NCLB reauthorization frameworks must address the amount of elapsed time between each state’s standardized testing window and the date when student performance data is received. The timely delivery of test results must be an essential norm of standardized testing practice if educators are to effectively use student performance data to assess curricular programs, implement standards-based instruction, and report “Adequate Yearly Progress” as mandated by the current law.
Why the change is needed:
On a national scale, large disparities exist in the “timely” delivery of standardized test results to individual State Departments of Education, local school districts, and classroom teachers. In current practice, contracted and in-house scoring companies deliver test results to some states within thirty days of their respective testing windows while others await data for up to six months. States testing in October generally receive results between February and April; those testing in March receive results between July and September. Several states have canceled scoring contracts due to a lack of timeliness and/or inaccuracy in scoring. Others have reluctantly opted to remove most or all written responses in order to shore up reporting schedules, thus possibly limiting higher-level thinking components of their assessments.
Delayed reporting of test results also compromises the ability of state and local educators to utilize the data in proactive decision making. Evaluations of curricular programs, school improvement plans, and individualized student learning goals are subsequently devalued when any piece of the performance picture is missing. Classroom teachers know that frequent, accurate feedback promotes effective educational growth. Delayed feedback leads to learner apathy and inaccurate assessment of instructional practices. Although a systematic testing schedule is not needed in order for states to effectively utilize student performance data, timely reporting of such data is essential.
Each year I encourage my students to do their absolute best on state standardized tests, yet many remain unmotivated by assessments results that remain a mystery to them until well after the school year has ended. As my students set goals for academic improvement, their enthusiasm wanes if these performance “snapshots” lack the appropriate visibility when compared to classroom or district assessments. My students invest in the here and now. In order for a test to be taken seriously, feedback must be timely and reinforce or redirect individual goals. My students are empowered to take charge of their education by understanding and utilizing their individual performance data. My colleagues and I take the time to help them own the results and to recognize that standardized tests depict only one aspect of their academic portrait. Once students are well-informed, they become increasingly vested in their overall growth.
Timely, accurate test data enables students, parents, and educators to make sound educational decisions. Regardless of state testing schedules, data reporting must be delivered to state and local educators in a timely manner in order to advance collaborative decision making and ultimately student performance.

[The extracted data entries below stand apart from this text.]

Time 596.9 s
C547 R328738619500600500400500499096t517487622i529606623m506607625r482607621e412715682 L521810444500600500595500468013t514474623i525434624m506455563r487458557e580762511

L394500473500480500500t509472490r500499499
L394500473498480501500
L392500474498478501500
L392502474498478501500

Evaluate current sanctions and replace them with proven methods of enhancing achievement
NCLB must develop an intervention model for schools that fail to meet AYP that is consistent with current research. If we are to close the achievement gap in our country, we must create a network of assistance and leadership for students, teachers and administrators in schools of need. We must also recognize that failure to meet AYP benchmarks may stem from various circumstances, none of which will be remedied through punitive sanctions. Rather, challenging educational environments can best be overcome with focused goal setting, encouragement and monitoring of individual student growth, and professional development and support.
Why the change is needed:
Should schools be held accountable? Of course! Should they be penalized and demoralized in the process? Of course not! We must begin to address the socioeconomic and cultural issues of why schools are not meeting AYP. Sanctions need to be replaced with funding for prescriptive improvement, celebration of growth, empowerment of teachers, and opportunities to attract staff with leadership and exemplary teaching skill-sets. Sanctions are reactive measures that have shown little to no improvement in school performance. They often undermine school efforts by creating a powerless environment. Rather than spend funds to fix a problem, funds should be focused on prevention and development.

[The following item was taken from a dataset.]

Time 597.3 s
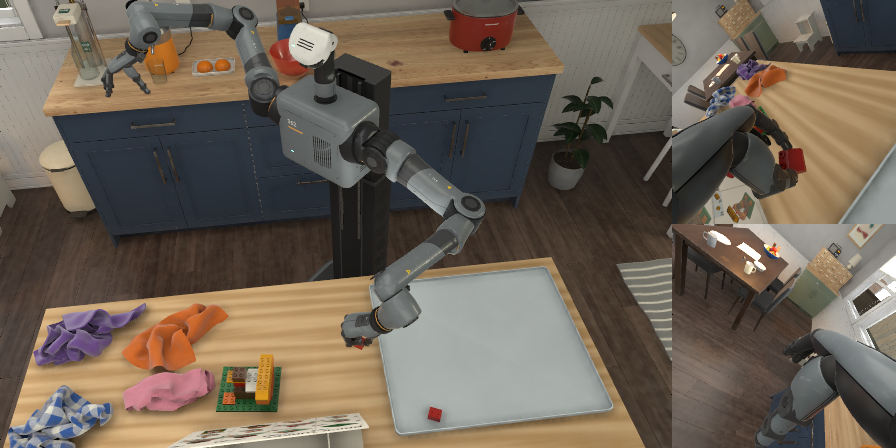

Present NCLB School Improvement Sanctions for Schools Receiving Title I funds are intended to motivate schools to improve academic performance of those students/subgroups failing to meet AYP. But rather, they are humiliating punishments that further drain an already taxed system. In accord with current brain research, we need to strive to create schools for students and teachers that possess a balance between challenge and low threat. “Excess stress and threat in the school environment may be the single greatest contributor to impaired academic learning.” (Jensen, Teaching with the Brain in Mind) Sanctions are threatening: to districts, which filters to administrators, then to classroom teachers and unfortunately to students. Schools failing to meet AYP are provided with no incentives to encourage improvement. Families in schools failing to meet AYP are offered Transfer/School choice options the third year of failing to meet AYP and tutoring provided by an outside source the fourth year with the sole financial burden for providing transportation and tutoring falling on the under performing school. Per the Gallop Poll four out of five respondents (80%) prefer offering help to students in schools in need of improvement. Only 17% prefer transferring those students to a different school. Schools with more sub-group populations also are at a higher risk of these sanctions simply by the make-up of their school, while other environments are rewarded with no sanctions simply as a result of a population that is more homogeneous. When an extremely diverse school boasting 25 sub groups fails to meet AYP in just one of those sub groups, the sanctions are the same. There is no mention of the growth and achievement of the students and staff in reaching AYP for the other 24 sub groups. The employment of these sanctions reeks of “placism”: discrimination against people based on where they live. This is not to suggest lower standards for sub groups or challenging learning environments, but rather flexibility, time and support in realistically attaining them rather than punishment and shame through sanctions that do not address the issues. We can recommend that every child reach minimum competency, but it is foolish to think they will all do it at the same rate given the disparity that exists in communities across our country.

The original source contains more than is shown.